3. Sensitivity Analysis
To address substantial heterogeneity, especially the pooled sensitivity outcomes, a sensitivity analysis was conducted based on study design and quality assessment. The diagnostic performance results, restricted to prospective studies, those with a low risk of bias, and studies designed to differentiate ITB from CD, are detailed in Supplementary Tables 3, 4, and 5, respectively. Overall, the diagnostic performances of tests utilizing endoscopic tissue biopsy samples were comparable to those in the primary analysis, with notably reduced heterogeneity, except for the PCR tests. The pooled analysis of 3 studies, which evaluated stool PCR tests using a prospective design, demonstrated a higher pooled sensitivity of 83% (95% CI, 72%–91%; I2=6.2%), with comparable specificity of 93% (95% CI, 83%–98%; I2=25.2%). There was no significant heterogeneity. However, given the high risk of bias associated with stool samples as an index test, further analysis based on the quality of studies was not performed. Diagnostic performance of IGRA tests remained consistent with the primary analysis, with substantially decreased heterogeneity, especially when restricted to prospective studies.
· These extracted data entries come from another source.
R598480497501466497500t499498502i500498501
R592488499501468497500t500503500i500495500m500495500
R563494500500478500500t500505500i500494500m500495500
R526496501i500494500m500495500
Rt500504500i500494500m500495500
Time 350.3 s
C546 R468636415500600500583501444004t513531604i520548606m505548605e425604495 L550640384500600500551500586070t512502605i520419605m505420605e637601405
To further address the high heterogeneity of the PCR tests in endoscopic tissue biopsy samples, the analysis, which was restricted to studies using fresh specimens rather than paraffinbased specimens, was conducted. The results revealed reduced heterogeneity, with a pooled sensitivity of 78% (95% CI, 69%–85%; I2=56.0%) and a pooled specificity of 97% (95% CI, 94%–99%; I2=14.9%). Lower level of heterogeneity observed when limited to studies using multiplex PCR (I2=2.7% for sensitivity and I2=4.0% for specificity) (Supplementary Fig. 1).
4. Publication Bias
Using Deek’s asymmetrical funnel plot, only the endoscopic tissue biopsy of AFB showed publication bias (P=0.08). There was no publication bias for all other tests (Fig. 6).
DISCUSSION
This meta-analysis of 55 studies represents the first comprehensive assessment of all diagnostic tests for ITB. However, interpretation of some results requires caution due to substantial heterogeneity observed among the included studies. Our analysis reveals that conventional microbiological examinations, including AFB staining, culture, and the presence of caseous necrosis or caseous granuloma on histopathology, have limited sensitivity in diagnosing ITB. These findings comply with the paucibacillary nature of Mycobacterium tuberculosis (MTB). The highest sensitivity among these methods is achieved through culture using a liquid medium, with a sensitivity of 25%. The diagnostic performance of some tests in this meta-analysis shows lower sensitivity than in previous reviews [11,14,16]. The AFB staining shows a sensitivity of 12% compared with 17%–45% in previous reviews, and the presence of caseous necrosis or caseous granuloma on histology shows a sensitivity of 18% compared with previously reported of 30%–50%. This could be explained by the inclusion of only endoscopic biopsy specimens in this study, rather than surgical specimens, which may have a higher diagnostic yield [34]. The exclusion of surgical specimens means that the reported diagnostic performance in this study represents current clinical practice. This approach enhances the applicability and generalizability of our study findings since the diagnosis of ITB depends largely on endoscopy with biopsy rather than surgical resection.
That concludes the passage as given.